You cannot assume there are only a finite number of finite
k when trying to prove that there are only a finite number
of finite k.
>>
>> You claim that the above summation is finite. According to you
>>
>> F = sum S^k for all finite k
>>
>> is a finite number.
> That is correct.
>> However if F is a finite number, then
>> there are strings of length F, and there are S^F strings
>> of length F, which is greater than F, the supposed number
>> of finite strings. That's a contradiction. Therefore
>> F cannot possibly be a finite number.
> Darryl just gave a similar "proof". When you say "for all finite k" then you
> are saying there is some upper bound to k.
No, I am saying "for all finite k". There is no finite upper
bound for k. I noticed that you have conveniently ignored my proof
above. What about the strings of length F? Which of the following
do you disagree with:
1. F is a finite number
2. There are strings of length F
3. There are S^F strings of length F
4. S^F > F
5. There are more than F finite strings.
You apparently disagree with 5, because you insist
there are only F finite strings. You definitely agree
with 1, and you seem pretty certain about 3 and 4. So
I guess 2 is the one you must disagree with, but
I do not see how you can claim that the set of all
finite strings does not include strings of length F
if F is a finite number.
> k cannot be infinite. Therefore sum
> (x=1->k: S^x) is finite. If we use an S-based digital number system, then each
> digit represents a power of S, and we get sum(x=1->k:S^x) is a string of k 1's.
> Now, how many 1's must we concatenate to get an infinite value? We need an
> infinite number of 1's to get an infinite value, with a finite based digital
> number system. So, in order to make this sum infinite, k must be infinite,
> which means you have infinitely long strings. QED.

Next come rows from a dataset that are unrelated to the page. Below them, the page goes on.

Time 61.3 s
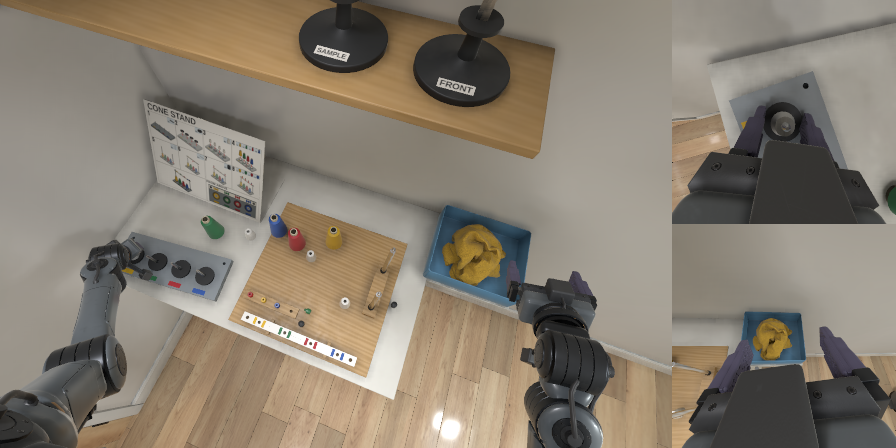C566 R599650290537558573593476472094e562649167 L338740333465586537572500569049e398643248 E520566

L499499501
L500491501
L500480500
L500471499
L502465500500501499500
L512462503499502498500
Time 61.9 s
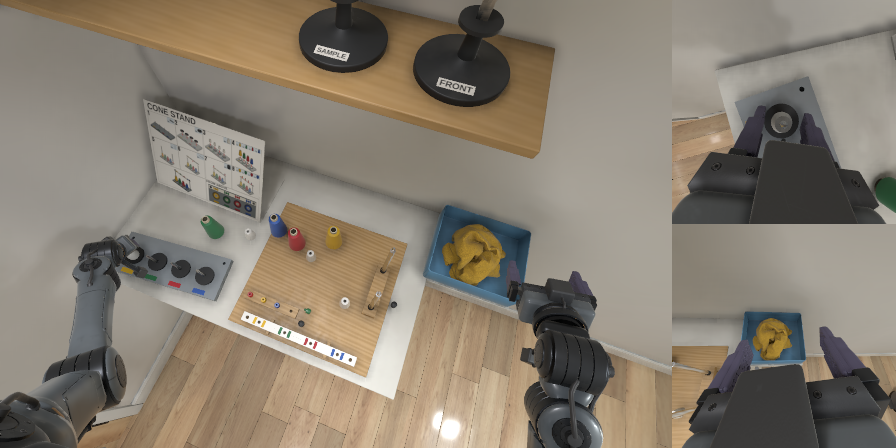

This is all irrelevant and based on the assumption that
there is a largest finite number. There is not, and
you apparently agree that there is not, so why you keep
using it in your proofs is beyond me. Also, there
are no infinite values in the normal natural numbers,
so why you are making arguments about infinite values
is also beyond me.
>> > Well, for any language you can define on these
>> > finite words, I can define a larger language simply by adding this L+1 length
>> > word, so in the very same sense, the language is finite as well. If the
>> > language is infinite because there is no upper obund, then the word length is
>> > infinite for the same reason.
>>
>> What was that supposed to mean? You seem to be saying that
>> because you can create a larger language, the original language
>> could not be infinite? You are really making less and less sense.
> That was in response to your similar statement. Here, now, you say, "All the
> words are finite because if you take a finite string and add a finite number of
> symbols you still get a finite string." So, in response, I say, "All the
> languages are finite because if you take a finite language and add a finite
> number of strings you still get a finite language." This directly applies to
> your summation of subsets with variable L, above. Can you keep adding finite
> sets of strings to a finite set of strings, and get an infinite set of strings?
Nobody is adding finite sets of strings to finite sets of strings
to form infinite languages. Languages are not formed by adding
elements one at a time, or by adding elements any finite quantity
at a time. Time is not involved.
L = a*(ba+ab)*b
is a language containing an infinite number of strings
(all of which are finite). I do not create this language
a string at a time. I define that language with some
finite structure, such as a regular expression, and I am done.
>>
>> The set of all finite length strings over the alphabet {0,1}
>> is an infinite set. There is no longest string in this
>> set, and there is no L to plug into your S^L formula.
> If the string length cannot be infinite, then the language cannot be infinite.
So you keep saying without proof. That may be your definition
of infinite, but your definition of infinite does not
include unending sets that any reasonable person would call
infinite.
Stephen
.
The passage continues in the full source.